There were mortar shelling and machine gun firing all around. We were in old Dhaka, a couple of hundred yards away from our famous missionary school. I was surprised and sad. Shocked, really. But not afraid. Father briefed me – talks between Bangabandhu and Yahya Khan had failed and there was going to be a military crackdown. This was treachery of the highest order. Only God knew how many of our people had lost their lives as a result! He and mother were awake from midnight that day. They didn't want to frighten me though.
Frighten a highly motivated, very well-informed sixteen-year-old? Impossible! Even my parents were not afraid. Such was the courage Bangabandhu had injected into his people. Father had seen it all – the birth of Pakistan, bloodshed in Kolkata and Delhi before that, the deprivation of Bangalees over the years! Even mother showed no sign of discomfort and was sad but calm by then. My younger brother didn't cry either. Nor was he worried. For sure, our people would fight and snatch victory from the occupation army, we kept thinking. Our people simply hated the Paki army!
It dawned soon and people gathered in our lane. Students, political activists and neighbours. We learned about the Dhaka University massacre, the Peelkhana and Rajarbag attacks and the Shakhari Bazar carnage. We now wept silently but our fists were clenched! The news of death of every DU teacher broke our heart!

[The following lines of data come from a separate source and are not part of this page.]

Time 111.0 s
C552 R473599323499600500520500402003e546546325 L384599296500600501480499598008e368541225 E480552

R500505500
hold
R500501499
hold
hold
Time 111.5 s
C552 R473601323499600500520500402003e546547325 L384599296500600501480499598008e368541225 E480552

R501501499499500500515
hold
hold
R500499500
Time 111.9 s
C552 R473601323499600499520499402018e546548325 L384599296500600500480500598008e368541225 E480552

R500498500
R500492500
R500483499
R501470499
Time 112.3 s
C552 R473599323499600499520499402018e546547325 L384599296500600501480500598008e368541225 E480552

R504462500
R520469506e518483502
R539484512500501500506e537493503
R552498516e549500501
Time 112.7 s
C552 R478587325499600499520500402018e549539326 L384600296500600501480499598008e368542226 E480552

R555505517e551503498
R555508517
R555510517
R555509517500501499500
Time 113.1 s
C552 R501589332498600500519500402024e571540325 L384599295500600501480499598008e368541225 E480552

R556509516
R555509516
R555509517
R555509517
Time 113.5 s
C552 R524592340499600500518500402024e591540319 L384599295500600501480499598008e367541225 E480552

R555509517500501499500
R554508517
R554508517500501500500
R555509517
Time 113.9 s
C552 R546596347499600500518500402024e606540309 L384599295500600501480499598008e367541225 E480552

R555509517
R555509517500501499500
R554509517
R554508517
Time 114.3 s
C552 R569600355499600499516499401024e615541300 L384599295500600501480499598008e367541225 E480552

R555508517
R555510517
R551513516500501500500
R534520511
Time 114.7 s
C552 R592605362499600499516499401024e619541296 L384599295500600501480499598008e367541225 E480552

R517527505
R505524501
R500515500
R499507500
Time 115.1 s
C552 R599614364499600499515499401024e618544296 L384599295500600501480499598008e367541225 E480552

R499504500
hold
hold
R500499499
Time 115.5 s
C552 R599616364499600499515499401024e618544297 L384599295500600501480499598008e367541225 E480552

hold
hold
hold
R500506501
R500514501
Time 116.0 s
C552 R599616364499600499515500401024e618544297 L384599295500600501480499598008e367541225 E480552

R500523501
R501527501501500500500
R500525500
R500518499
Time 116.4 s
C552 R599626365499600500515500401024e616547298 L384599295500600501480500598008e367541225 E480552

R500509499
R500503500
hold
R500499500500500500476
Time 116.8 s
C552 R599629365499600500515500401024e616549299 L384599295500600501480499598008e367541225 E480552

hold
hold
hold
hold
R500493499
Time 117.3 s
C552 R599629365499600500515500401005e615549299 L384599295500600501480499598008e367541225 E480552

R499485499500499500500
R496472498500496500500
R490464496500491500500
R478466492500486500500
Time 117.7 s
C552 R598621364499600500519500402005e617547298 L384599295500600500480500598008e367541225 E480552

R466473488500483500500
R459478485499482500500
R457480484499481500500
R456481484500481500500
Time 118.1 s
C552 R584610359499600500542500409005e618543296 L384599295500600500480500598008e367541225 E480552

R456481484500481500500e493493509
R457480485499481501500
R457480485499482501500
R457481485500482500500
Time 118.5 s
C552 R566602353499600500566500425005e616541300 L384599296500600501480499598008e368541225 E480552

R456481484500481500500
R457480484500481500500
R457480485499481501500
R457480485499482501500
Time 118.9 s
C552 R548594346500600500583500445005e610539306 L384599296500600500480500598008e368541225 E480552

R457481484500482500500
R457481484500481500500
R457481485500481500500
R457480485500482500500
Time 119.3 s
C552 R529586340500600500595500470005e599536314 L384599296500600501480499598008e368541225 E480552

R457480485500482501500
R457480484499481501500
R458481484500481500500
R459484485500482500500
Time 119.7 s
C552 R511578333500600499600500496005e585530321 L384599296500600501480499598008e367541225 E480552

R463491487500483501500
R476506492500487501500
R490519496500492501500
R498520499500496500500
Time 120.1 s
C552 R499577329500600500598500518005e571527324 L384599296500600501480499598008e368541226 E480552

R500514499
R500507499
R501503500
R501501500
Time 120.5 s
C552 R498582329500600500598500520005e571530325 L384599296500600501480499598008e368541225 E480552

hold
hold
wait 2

I'll never forget the trembling crows sitting on the electric wires! I saw them through my room's window. They were shaking like human beings before a firing squad! I had never seen them trembling so vigorously. Scores of them, trembling endlessly. Perhaps they had never seen such cruelty before – human beings shot like birds and killed in thousands!
Three
We would leave Dhaka on April 06, 1971. My dada and nana were brothers; they and their wives lived in our huge ancestral home in Katiadi, Kishoreganj. Mother was Nani's only child. She had sent our brave Uncle Farid to take us back to Katiadi. Father was an exceptionally intelligent man but was not considered worldly wise. We usually rode trains or had a car ride. But in April, 1971 the journey had to be different. We travelled to Narsingdi by bus and on a boat. We saw signs of the effect of strafing in the bazaar. Bus up to Chalak Char, then rickshaw for mother and walking for us! Two of my male cousins were with us too. We could manage only one rickshaw. For the first time in my life I walked ten miles at a stretch but I did so gladly! At times I thought I would faint. I had never walked a mile before! Nani didn't know our exact date of arrival. She had only aloo bhorta, begun bhaji and daal for us. I remember eating half a kilogram! Never did aloo bhorta and begun bhaji taste so like amrita, so heavenly, before!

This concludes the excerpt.